Тёмку я накрыла одеялом, сильно пожалев о том, что вовремя не успела отправить его в спальню. Всё же диван ужасно неудобный, да и в настолько пьяном состоянии он бы вообще не двигался во сне, а значит, спать на нём стало бы для меня ещё удобнее.

Сон никак не шёл — наверное, потому что я умудрилась отоспаться днём — и я всё крутилась в постели, рассуждая об услышанном.

Если верить мнению Тёмы, а так сложилось, что именно ему я всегда доверяла безоговорочно, то любить мне было не дано. Я же эгоистка до мозга костей!

Да чуть ли не единственным моим самоотверженным поступком за всю жизнь стал временный переезд к Иванову тогда, сразу после его расставания с парнем, хотя из-за этого мне приходилось аж на полчаса раньше по утрам вставать на работу.

И максимум боли, который я готова была выдержать — это провести целый день с ним в галерее современного искусства в Риме вместо того, чтобы потратить это время на шопинг.

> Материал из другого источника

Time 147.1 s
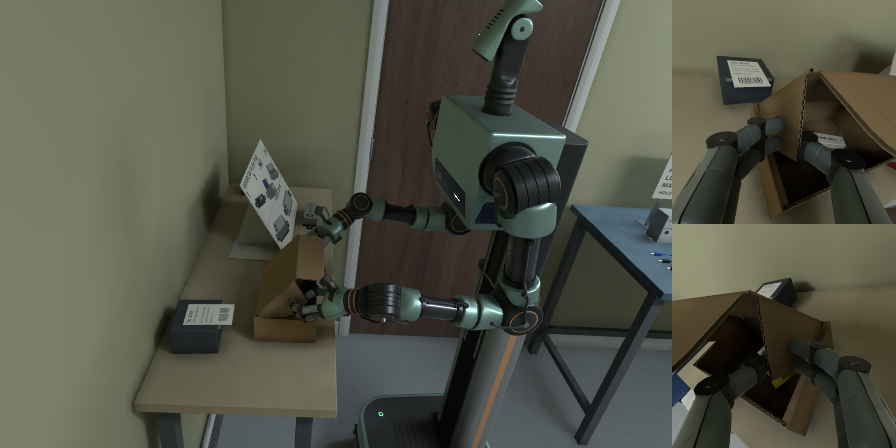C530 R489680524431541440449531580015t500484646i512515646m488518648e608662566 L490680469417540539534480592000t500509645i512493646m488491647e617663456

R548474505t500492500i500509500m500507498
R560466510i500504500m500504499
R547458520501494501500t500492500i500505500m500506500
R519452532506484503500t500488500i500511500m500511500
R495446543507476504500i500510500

В самых расстроенных чувствах я прямо среди ночи пошла на кухню. Налила себе холодной воды, задумчиво посмотрела в окно — столица красиво мерцала расплывающимися под моросящим дождём огнями — и, кажется, всё же смирилась с тем, что любить я буду только саму себя.

Но это тоже неплохо, так ведь?

Если справедливо посмотреть на то, насколько дрянной у меня на самом деле характер, то любить себя при таких вводных данных — почти что подвиг!

На обратном пути я заглянула в гостиную и поправила на Тёмке съехавшее почти до пола одеяло. Посмотрела на него, мирно спящего, тяжело вздохнула, признав, что поместиться сверху точно не смогу, а потом наклонилась и шепнула ему на ухо с ехидной ухмылкой:

— А картины Модильяни — детская мазня!

Артём встрепенулся и нахмурился сквозь сон, и я прикусила губу, чтобы не разбудить его своим смехом.

Будет знать, как с Яном по барам шастать, пока я пытаюсь страдать!